Write a calibration table to calibration.parquet.

Source code in geno_lewm/surprise/calibration.py

def write_calibration_table(table: CalibrationTable, path: str | Path) -> Path:
    """Write a calibration table to ``calibration.parquet``."""
    pa, pq = _require_pyarrow()
    destination = Path(path)
    destination.parent.mkdir(parents=True, exist_ok=True)
    arrow_table = pa.Table.from_pydict(
        {
            "bucket_id": [bucket.bucket_id for bucket in table.buckets],
            "n_calibration": [bucket.n_calibration for bucket in table.buckets],
            "cdf": [list(bucket.cdf) for bucket in table.buckets],
            "sigma_grid": [list(bucket.sigma_grid) for bucket in table.buckets],
            "back_off_to": [bucket.back_off_to for bucket in table.buckets],
            "schema_version": [bucket.schema_version for bucket in table.buckets],
        },
        schema=_arrow_schema(pa),
    )
    pq.write_table(arrow_table, destination, compression="zstd", compression_level=9)
    return destination

read_calibration_table ¶

read_calibration_table(path: str | Path) -> CalibrationTable

Read and validate a calibration Parquet file.
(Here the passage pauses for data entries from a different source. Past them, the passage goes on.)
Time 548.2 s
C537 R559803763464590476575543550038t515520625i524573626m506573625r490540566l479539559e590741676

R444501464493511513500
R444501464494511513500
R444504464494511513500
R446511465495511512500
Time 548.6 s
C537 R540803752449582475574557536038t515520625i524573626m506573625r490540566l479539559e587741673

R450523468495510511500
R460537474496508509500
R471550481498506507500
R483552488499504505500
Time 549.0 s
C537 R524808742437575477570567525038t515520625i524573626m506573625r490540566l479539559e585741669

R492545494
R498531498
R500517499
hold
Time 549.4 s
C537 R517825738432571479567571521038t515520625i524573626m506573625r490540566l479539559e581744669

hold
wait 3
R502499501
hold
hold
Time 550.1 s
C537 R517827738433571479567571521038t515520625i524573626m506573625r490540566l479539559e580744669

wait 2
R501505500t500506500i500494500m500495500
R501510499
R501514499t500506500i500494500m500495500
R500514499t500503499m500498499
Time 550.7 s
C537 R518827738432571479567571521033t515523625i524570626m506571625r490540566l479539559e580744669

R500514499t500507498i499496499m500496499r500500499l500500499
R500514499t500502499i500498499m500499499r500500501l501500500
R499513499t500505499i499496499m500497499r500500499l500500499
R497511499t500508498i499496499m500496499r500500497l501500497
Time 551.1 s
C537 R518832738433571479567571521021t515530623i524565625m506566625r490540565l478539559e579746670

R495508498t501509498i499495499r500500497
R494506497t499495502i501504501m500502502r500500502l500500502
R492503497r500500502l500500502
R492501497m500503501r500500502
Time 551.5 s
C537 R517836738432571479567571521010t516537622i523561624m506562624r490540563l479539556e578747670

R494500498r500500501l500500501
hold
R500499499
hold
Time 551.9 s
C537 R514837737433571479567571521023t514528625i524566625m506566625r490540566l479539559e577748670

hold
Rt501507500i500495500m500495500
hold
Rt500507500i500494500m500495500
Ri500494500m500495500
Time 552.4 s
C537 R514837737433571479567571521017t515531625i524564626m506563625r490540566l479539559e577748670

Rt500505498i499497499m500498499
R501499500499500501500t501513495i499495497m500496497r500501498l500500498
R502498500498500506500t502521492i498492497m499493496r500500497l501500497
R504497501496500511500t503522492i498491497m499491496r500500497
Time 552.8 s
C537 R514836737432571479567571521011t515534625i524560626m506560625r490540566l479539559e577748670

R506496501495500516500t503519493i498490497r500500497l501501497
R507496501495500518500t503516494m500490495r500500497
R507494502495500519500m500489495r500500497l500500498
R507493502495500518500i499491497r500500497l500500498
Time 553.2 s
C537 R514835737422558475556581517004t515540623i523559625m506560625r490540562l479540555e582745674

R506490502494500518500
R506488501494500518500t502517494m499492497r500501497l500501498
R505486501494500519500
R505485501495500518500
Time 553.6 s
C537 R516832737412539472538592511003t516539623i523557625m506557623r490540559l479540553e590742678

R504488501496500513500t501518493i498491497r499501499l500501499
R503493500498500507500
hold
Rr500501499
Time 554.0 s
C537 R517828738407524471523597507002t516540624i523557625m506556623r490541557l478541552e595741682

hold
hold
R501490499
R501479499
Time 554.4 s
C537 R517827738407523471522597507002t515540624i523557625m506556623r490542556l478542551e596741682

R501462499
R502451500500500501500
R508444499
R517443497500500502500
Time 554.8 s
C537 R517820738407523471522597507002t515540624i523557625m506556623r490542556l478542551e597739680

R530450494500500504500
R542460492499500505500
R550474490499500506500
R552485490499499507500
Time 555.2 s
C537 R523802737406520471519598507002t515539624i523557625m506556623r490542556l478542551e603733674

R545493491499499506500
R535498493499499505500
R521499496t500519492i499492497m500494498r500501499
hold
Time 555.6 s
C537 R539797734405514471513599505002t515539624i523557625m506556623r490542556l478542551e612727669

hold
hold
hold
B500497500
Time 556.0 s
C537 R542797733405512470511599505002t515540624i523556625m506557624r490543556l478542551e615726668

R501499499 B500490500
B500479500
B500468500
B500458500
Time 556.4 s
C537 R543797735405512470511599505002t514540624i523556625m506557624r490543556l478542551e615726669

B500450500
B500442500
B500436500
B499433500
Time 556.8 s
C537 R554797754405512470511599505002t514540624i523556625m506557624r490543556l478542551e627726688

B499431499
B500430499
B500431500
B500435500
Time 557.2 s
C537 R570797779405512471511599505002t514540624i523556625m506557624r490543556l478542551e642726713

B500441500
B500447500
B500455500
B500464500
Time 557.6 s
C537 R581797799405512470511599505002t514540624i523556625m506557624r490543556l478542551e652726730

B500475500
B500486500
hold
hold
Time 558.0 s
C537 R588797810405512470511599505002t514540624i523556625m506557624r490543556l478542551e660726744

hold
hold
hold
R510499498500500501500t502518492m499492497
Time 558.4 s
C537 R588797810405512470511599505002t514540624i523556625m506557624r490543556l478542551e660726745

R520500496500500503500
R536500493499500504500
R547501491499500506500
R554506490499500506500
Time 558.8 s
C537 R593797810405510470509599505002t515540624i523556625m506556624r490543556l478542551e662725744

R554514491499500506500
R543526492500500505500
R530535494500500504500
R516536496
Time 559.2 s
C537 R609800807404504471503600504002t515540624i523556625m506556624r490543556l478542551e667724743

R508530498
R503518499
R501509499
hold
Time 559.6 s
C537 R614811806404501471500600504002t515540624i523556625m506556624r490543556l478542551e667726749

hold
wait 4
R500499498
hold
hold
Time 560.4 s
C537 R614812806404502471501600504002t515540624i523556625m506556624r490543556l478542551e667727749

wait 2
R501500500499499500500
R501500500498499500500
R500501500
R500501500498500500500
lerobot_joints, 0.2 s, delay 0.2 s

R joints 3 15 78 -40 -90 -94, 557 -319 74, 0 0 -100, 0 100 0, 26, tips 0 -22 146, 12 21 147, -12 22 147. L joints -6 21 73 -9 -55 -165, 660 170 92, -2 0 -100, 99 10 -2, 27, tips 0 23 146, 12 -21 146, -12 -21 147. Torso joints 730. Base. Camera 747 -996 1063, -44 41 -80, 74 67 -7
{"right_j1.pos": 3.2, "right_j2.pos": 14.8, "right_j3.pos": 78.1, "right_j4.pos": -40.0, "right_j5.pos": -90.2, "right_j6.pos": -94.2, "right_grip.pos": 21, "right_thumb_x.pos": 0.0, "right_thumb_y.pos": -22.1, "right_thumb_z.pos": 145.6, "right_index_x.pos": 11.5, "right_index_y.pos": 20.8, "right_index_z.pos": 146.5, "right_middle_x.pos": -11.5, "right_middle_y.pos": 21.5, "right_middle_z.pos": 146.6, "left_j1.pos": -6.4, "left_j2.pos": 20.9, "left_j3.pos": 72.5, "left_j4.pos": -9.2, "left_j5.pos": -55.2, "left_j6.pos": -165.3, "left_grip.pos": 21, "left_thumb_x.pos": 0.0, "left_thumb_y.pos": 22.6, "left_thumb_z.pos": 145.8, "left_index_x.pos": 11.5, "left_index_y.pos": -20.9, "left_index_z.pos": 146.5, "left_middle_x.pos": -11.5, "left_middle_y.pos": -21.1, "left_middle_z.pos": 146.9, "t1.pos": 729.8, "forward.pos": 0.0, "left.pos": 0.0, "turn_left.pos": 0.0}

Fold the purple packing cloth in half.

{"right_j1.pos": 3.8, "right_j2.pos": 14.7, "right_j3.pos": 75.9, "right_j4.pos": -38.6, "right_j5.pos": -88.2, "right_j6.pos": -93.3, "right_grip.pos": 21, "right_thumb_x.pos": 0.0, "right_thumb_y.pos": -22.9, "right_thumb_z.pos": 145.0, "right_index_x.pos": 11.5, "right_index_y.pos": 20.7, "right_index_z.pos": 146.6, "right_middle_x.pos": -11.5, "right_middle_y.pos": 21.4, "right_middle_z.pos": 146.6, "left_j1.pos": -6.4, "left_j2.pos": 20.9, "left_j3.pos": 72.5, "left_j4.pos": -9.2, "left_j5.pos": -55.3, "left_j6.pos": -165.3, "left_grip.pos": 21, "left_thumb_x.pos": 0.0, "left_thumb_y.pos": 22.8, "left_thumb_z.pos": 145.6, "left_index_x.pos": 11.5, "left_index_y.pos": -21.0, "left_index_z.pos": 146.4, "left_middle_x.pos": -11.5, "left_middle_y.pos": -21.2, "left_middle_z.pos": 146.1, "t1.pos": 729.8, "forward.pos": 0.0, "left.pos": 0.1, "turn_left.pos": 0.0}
Source code in geno_lewm/surprise/calibration.py

def read_calibration_table(path: str | Path) -> CalibrationTable:
    """Read and validate a calibration Parquet file."""
    _pa, pq = _require_pyarrow()
    source = Path(path)
    try:
        arrow_table = pq.read_table(source)
    except Exception as exc:
        raise SchemaCompatError(
            "calibration table could not be read",
            details={"path": str(source), "error": str(exc)},
        ) from exc

    observed = tuple(arrow_table.column_names)
    expected = _column_names()
    if observed != expected:
        raise SchemaCompatError(
            "calibration table columns do not match the documented schema",
            details={"observed": list(observed), "expected": list(expected)},
        )

    return CalibrationTable(
        buckets=tuple(
            CalibrationBucket(
                bucket_id=str(row["bucket_id"]),
                n_calibration=int(row["n_calibration"]),
                cdf=tuple(float(value) for value in row["cdf"]),
                sigma_grid=tuple(float(value) for value in row["sigma_grid"]),
                back_off_to=None if row["back_off_to"] is None else str(row["back_off_to"]),
                schema_version=str(row["schema_version"]),
            )
            for row in arrow_table.to_pylist()
        )
    )